= Variety (radio) =

Radio format

Variety is a radio format that plays music across numerous genres. Free-form variety is associated with a wide range of programming including talk, sports, and music from a wide spectrum. This format is usually found on smaller, non-commercial public broadcasting stations such as college radio, community radio or high school radio stations. If a variety-formatted station has a program director, that person exerts little if any influence on the music or other programming choices beyond the normal regulatory control required by that country's licensing regulations.

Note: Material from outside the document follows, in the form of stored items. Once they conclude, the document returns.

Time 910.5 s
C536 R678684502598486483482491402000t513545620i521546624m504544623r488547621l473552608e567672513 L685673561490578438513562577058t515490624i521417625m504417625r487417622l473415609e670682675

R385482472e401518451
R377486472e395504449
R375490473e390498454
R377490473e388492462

Variety is also associated with full-service radio. This format is primarily found in the rural United States, on commercial AM stations, and on a few FM public radio stations (usually those that play jazz). These stations tend to favor older listeners and play a mix of music that focuses more on older mainstream music, although much broader than the typical suburban oldies or classic hits station; a full-service station will often play music from the adult standards, classic country, adult contemporary or ethnic formats as well. Full-service radio also regularly includes room for local news and talk.

Adult Contemporary and similarly formatted stations often brand with "mix" and "variety" to demonstrate the fact that they play music from several decades. However, these stations have much more restrictive playlists than true variety stations such as those in the freeform and full-service categories. An example is WBNW-FM in Binghamton, New York or www.varietyradio.co.uk. The phrase "variety hits" is a synonym for the adult hits format (typified by the "Male First Name FM" branding), which indeed usually has a larger variety than a typical hot AC station.